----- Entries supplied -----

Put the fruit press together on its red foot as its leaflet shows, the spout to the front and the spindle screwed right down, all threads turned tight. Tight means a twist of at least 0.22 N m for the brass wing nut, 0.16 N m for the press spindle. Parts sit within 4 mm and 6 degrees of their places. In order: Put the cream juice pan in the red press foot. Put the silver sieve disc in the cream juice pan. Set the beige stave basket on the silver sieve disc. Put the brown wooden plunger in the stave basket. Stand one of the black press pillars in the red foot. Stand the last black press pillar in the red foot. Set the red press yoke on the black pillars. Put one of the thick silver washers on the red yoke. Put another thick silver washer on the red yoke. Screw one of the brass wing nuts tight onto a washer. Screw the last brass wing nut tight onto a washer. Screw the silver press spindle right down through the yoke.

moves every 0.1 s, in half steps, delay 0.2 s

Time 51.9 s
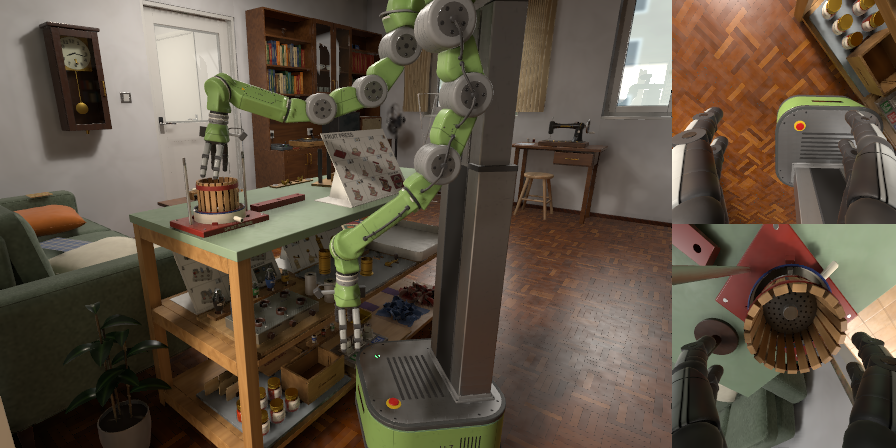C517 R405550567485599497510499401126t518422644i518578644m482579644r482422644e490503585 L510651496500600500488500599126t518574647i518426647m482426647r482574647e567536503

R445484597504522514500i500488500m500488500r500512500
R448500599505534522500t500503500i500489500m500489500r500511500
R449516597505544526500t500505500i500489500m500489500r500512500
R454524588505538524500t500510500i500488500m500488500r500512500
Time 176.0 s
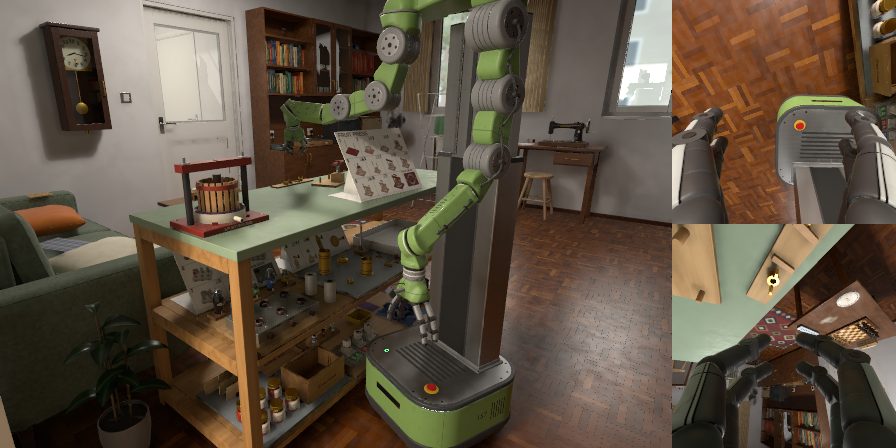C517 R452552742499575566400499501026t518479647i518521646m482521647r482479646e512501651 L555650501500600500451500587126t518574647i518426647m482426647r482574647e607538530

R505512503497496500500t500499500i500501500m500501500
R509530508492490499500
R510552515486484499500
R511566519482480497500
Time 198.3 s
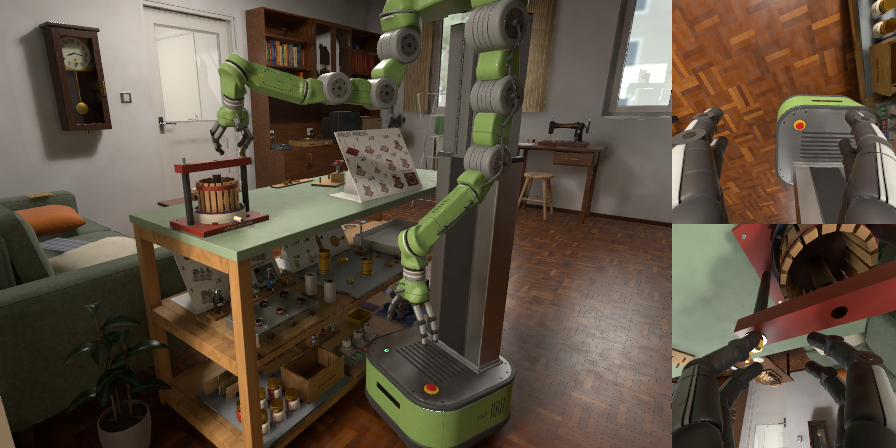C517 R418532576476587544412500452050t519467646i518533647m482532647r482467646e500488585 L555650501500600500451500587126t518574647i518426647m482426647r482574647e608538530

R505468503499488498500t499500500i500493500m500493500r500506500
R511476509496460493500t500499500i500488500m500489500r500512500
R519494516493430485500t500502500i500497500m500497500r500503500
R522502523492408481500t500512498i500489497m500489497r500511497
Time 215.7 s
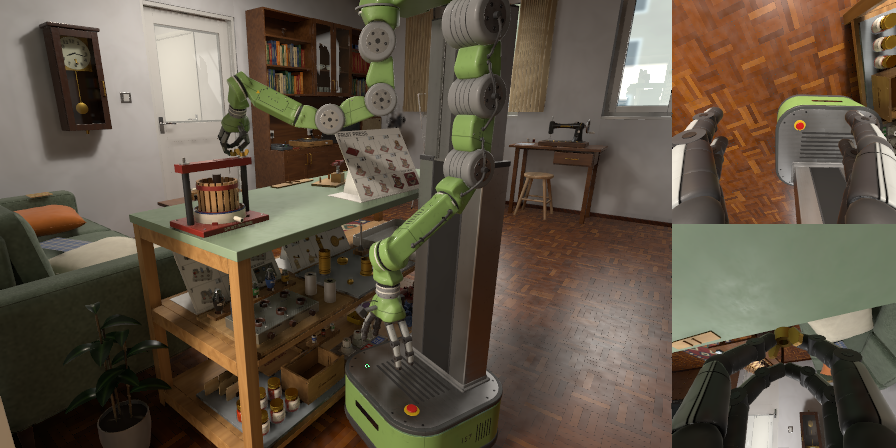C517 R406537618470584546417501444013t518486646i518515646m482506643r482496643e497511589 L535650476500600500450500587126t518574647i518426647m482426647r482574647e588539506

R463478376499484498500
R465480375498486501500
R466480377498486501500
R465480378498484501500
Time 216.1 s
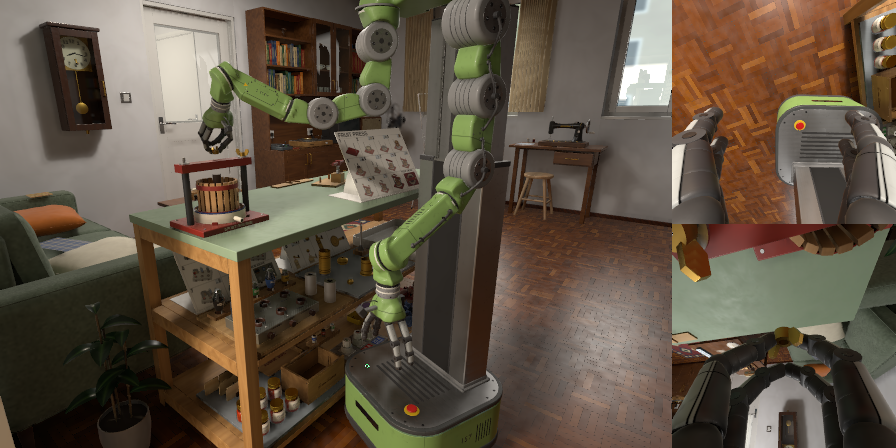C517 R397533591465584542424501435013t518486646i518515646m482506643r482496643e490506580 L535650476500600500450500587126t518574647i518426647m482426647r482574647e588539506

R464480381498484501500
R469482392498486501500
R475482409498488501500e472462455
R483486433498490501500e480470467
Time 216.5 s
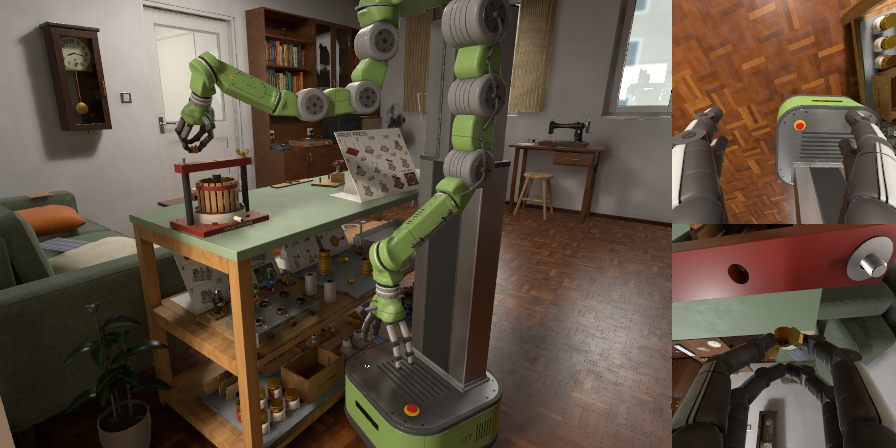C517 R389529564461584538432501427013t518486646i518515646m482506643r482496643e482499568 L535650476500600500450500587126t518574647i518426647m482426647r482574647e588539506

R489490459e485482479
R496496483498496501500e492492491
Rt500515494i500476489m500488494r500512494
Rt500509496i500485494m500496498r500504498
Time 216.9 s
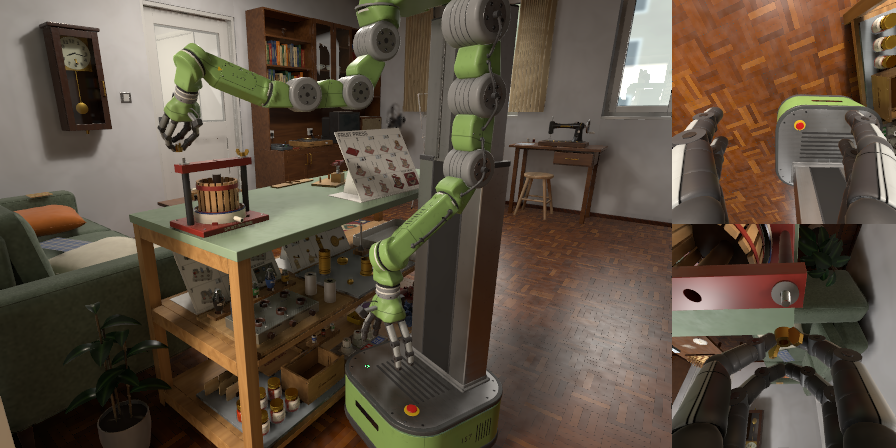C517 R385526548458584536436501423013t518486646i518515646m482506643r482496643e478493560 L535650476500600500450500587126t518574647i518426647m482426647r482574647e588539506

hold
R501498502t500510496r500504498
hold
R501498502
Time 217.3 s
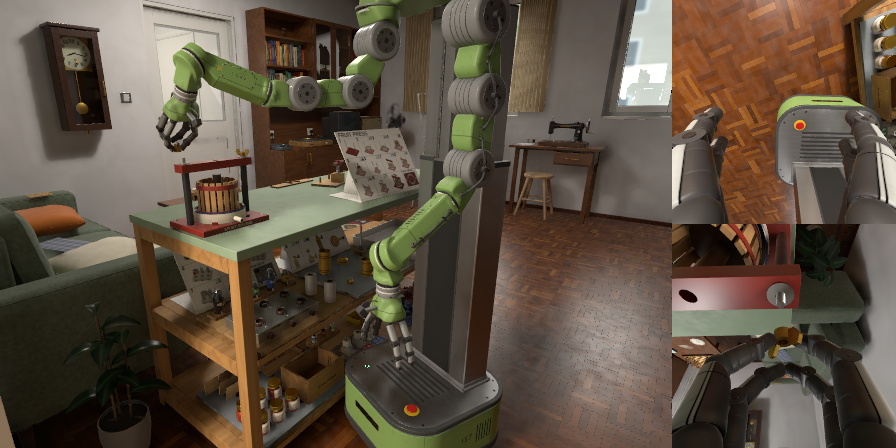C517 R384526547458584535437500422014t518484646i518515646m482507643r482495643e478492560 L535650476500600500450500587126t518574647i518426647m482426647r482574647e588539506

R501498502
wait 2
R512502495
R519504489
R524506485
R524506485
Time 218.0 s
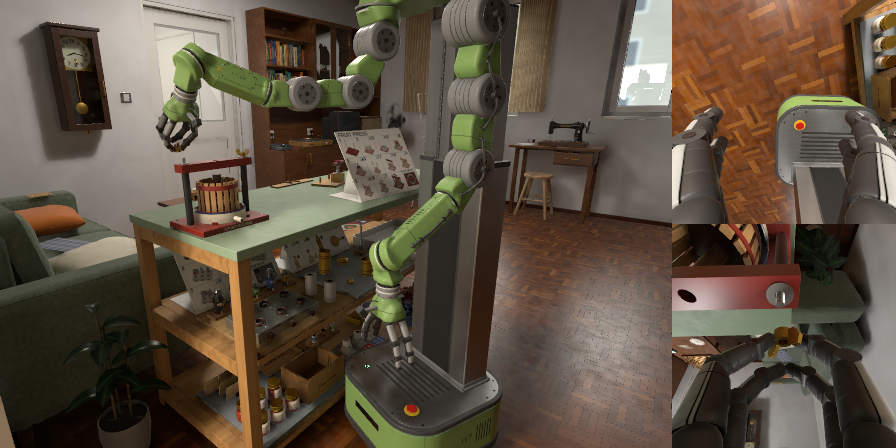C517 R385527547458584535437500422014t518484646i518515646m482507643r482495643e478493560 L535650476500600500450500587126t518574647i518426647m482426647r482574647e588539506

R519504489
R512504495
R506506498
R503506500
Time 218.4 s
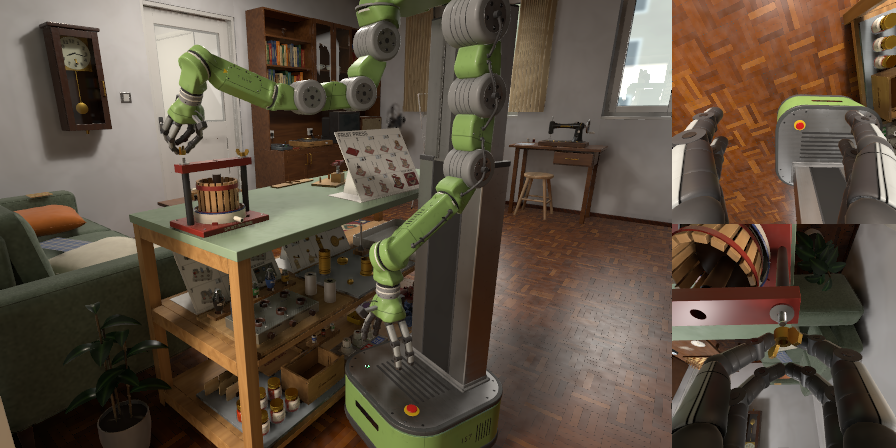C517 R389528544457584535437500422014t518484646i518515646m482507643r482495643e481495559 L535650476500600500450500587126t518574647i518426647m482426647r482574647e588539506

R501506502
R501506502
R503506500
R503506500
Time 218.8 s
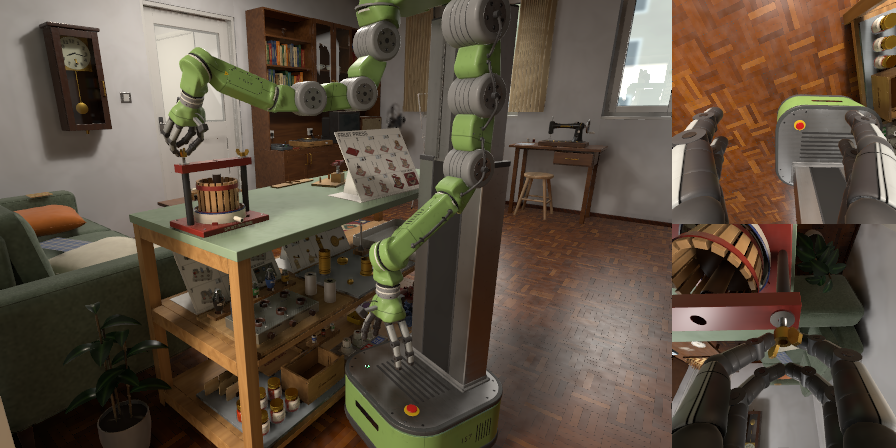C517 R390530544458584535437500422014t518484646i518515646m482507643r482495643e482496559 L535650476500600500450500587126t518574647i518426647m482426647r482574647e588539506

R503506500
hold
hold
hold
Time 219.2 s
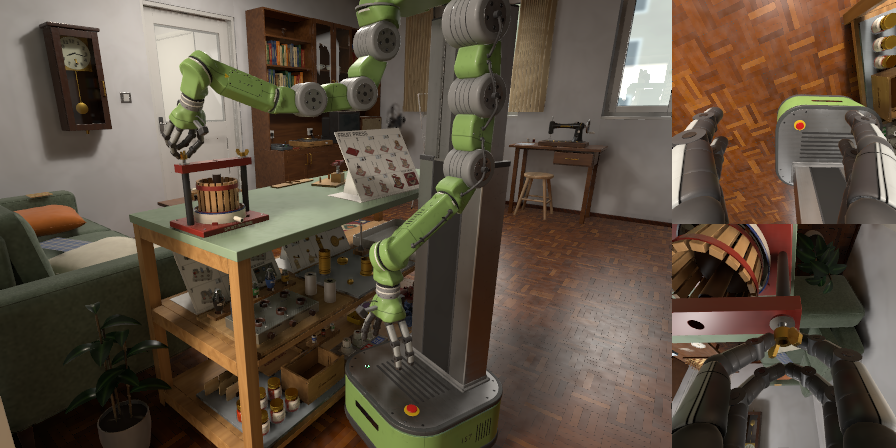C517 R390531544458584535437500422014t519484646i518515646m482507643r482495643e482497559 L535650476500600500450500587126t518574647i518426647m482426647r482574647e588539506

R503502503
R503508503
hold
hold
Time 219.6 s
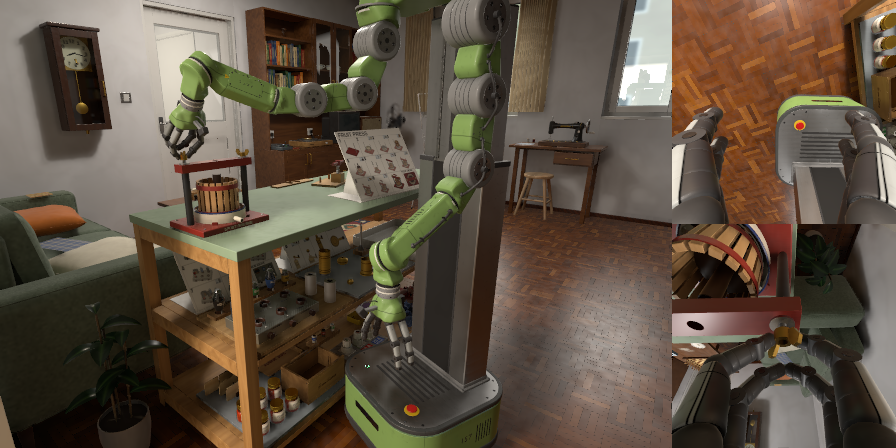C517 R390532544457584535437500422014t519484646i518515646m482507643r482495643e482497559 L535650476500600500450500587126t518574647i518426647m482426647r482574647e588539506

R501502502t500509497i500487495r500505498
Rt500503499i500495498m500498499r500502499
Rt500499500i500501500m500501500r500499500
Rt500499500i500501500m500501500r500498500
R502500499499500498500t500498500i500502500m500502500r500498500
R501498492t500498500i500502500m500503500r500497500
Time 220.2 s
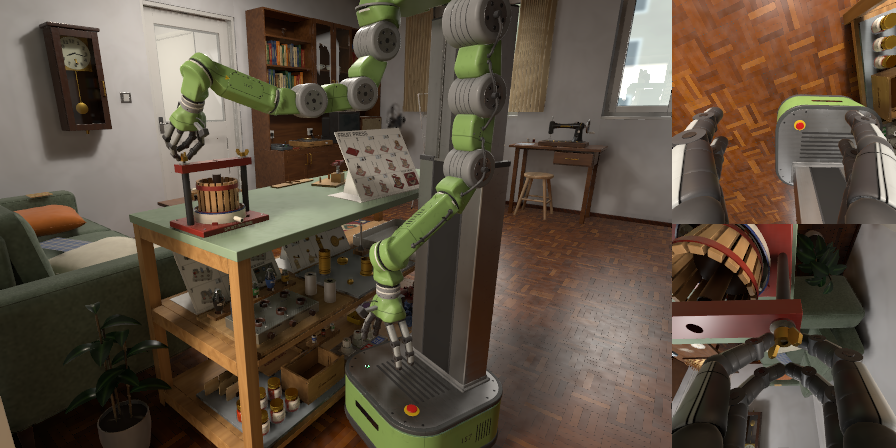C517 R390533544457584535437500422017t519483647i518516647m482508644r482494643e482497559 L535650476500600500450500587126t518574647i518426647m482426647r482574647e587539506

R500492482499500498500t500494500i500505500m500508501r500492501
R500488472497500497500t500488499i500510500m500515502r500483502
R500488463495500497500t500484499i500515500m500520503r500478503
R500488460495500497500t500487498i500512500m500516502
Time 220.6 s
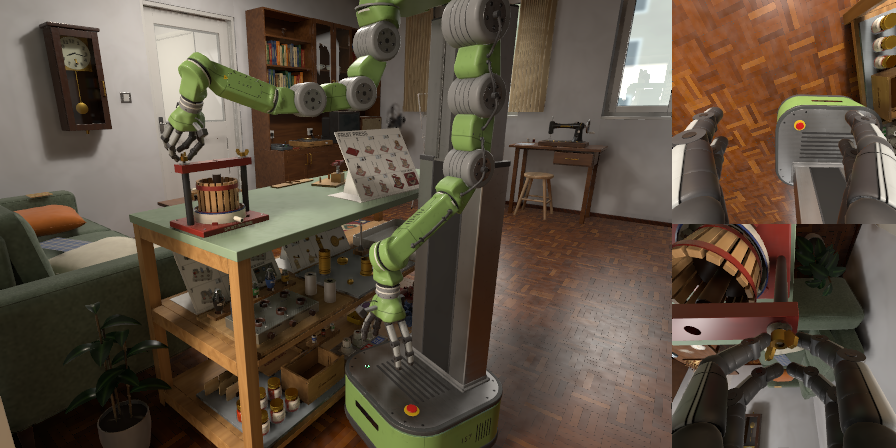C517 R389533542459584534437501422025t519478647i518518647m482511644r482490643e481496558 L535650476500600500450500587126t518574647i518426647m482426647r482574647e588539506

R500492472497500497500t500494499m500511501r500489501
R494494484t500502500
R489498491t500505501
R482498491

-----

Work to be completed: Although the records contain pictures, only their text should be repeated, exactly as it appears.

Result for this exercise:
Put the fruit press together on its red foot as its leaflet shows, the spout to the front and the spindle screwed right down, all threads turned tight. Tight means a twist of at least 0.22 N m for the brass wing nut, 0.16 N m for the press spindle. Parts sit within 4 mm and 6 degrees of their places. In order: Put the cream juice pan in the red press foot. Put the silver sieve disc in the cream juice pan. Set the beige stave basket on the silver sieve disc. Put the brown wooden plunger in the stave basket. Stand one of the black press pillars in the red foot. Stand the last black press pillar in the red foot. Set the red press yoke on the black pillars. Put one of the thick silver washers on the red yoke. Put another thick silver washer on the red yoke. Screw one of the brass wing nuts tight onto a washer. Screw the last brass wing nut tight onto a washer. Screw the silver press spindle right down through the yoke.

moves every 0.1 s, in half steps, delay 0.2 s

Time 51.9 s
C517 R405550567485599497510499401126t518422644i518578644m482579644r482422644e490503585 L510651496500600500488500599126t518574647i518426647m482426647r482574647e567536503

R445484597504522514500i500488500m500488500r500512500
R448500599505534522500t500503500i500489500m500489500r500511500
R449516597505544526500t500505500i500489500m500489500r500512500
R454524588505538524500t500510500i500488500m500488500r500512500
Time 176.0 s
C517 R452552742499575566400499501026t518479647i518521646m482521647r482479646e512501651 L555650501500600500451500587126t518574647i518426647m482426647r482574647e607538530

R505512503497496500500t500499500i500501500m500501500
R509530508492490499500
R510552515486484499500
R511566519482480497500
Time 198.3 s
C517 R418532576476587544412500452050t519467646i518533647m482532647r482467646e500488585 L555650501500600500451500587126t518574647i518426647m482426647r482574647e608538530

R505468503499488498500t499500500i500493500m500493500r500506500
R511476509496460493500t500499500i500488500m500489500r500512500
R519494516493430485500t500502500i500497500m500497500r500503500
R522502523492408481500t500512498i500489497m500489497r500511497
Time 215.7 s
C517 R406537618470584546417501444013t518486646i518515646m482506643r482496643e497511589 L535650476500600500450500587126t518574647i518426647m482426647r482574647e588539506

R463478376499484498500
R465480375498486501500
R466480377498486501500
R465480378498484501500
Time 216.1 s
C517 R397533591465584542424501435013t518486646i518515646m482506643r482496643e490506580 L535650476500600500450500587126t518574647i518426647m482426647r482574647e588539506

R464480381498484501500
R469482392498486501500
R475482409498488501500e472462455
R483486433498490501500e480470467
Time 216.5 s
C517 R389529564461584538432501427013t518486646i518515646m482506643r482496643e482499568 L535650476500600500450500587126t518574647i518426647m482426647r482574647e588539506

R489490459e485482479
R496496483498496501500e492492491
Rt500515494i500476489m500488494r500512494
Rt500509496i500485494m500496498r500504498
Time 216.9 s
C517 R385526548458584536436501423013t518486646i518515646m482506643r482496643e478493560 L535650476500600500450500587126t518574647i518426647m482426647r482574647e588539506

hold
R501498502t500510496r500504498
hold
R501498502
Time 217.3 s
C517 R384526547458584535437500422014t518484646i518515646m482507643r482495643e478492560 L535650476500600500450500587126t518574647i518426647m482426647r482574647e588539506

R501498502
wait 2
R512502495
R519504489
R524506485
R524506485
Time 218.0 s
C517 R385527547458584535437500422014t518484646i518515646m482507643r482495643e478493560 L535650476500600500450500587126t518574647i518426647m482426647r482574647e588539506

R519504489
R512504495
R506506498
R503506500
Time 218.4 s
C517 R389528544457584535437500422014t518484646i518515646m482507643r482495643e481495559 L535650476500600500450500587126t518574647i518426647m482426647r482574647e588539506

R501506502
R501506502
R503506500
R503506500
Time 218.8 s
C517 R390530544458584535437500422014t518484646i518515646m482507643r482495643e482496559 L535650476500600500450500587126t518574647i518426647m482426647r482574647e588539506

R503506500
hold
hold
hold
Time 219.2 s
C517 R390531544458584535437500422014t519484646i518515646m482507643r482495643e482497559 L535650476500600500450500587126t518574647i518426647m482426647r482574647e588539506

R503502503
R503508503
hold
hold
Time 219.6 s
C517 R390532544457584535437500422014t519484646i518515646m482507643r482495643e482497559 L535650476500600500450500587126t518574647i518426647m482426647r482574647e588539506

R501502502t500509497i500487495r500505498
Rt500503499i500495498m500498499r500502499
Rt500499500i500501500m500501500r500499500
Rt500499500i500501500m500501500r500498500
R502500499499500498500t500498500i500502500m500502500r500498500
R501498492t500498500i500502500m500503500r500497500
Time 220.2 s
C517 R390533544457584535437500422017t519483647i518516647m482508644r482494643e482497559 L535650476500600500450500587126t518574647i518426647m482426647r482574647e587539506

R500492482499500498500t500494500i500505500m500508501r500492501
R500488472497500497500t500488499i500510500m500515502r500483502
R500488463495500497500t500484499i500515500m500520503r500478503
R500488460495500497500t500487498i500512500m500516502
Time 220.6 s
C517 R389533542459584534437501422025t519478647i518518647m482511644r482490643e481496558 L535650476500600500450500587126t518574647i518426647m482426647r482574647e588539506

R500492472497500497500t500494499m500511501r500489501
R494494484t500502500
R489498491t500505501
R482498491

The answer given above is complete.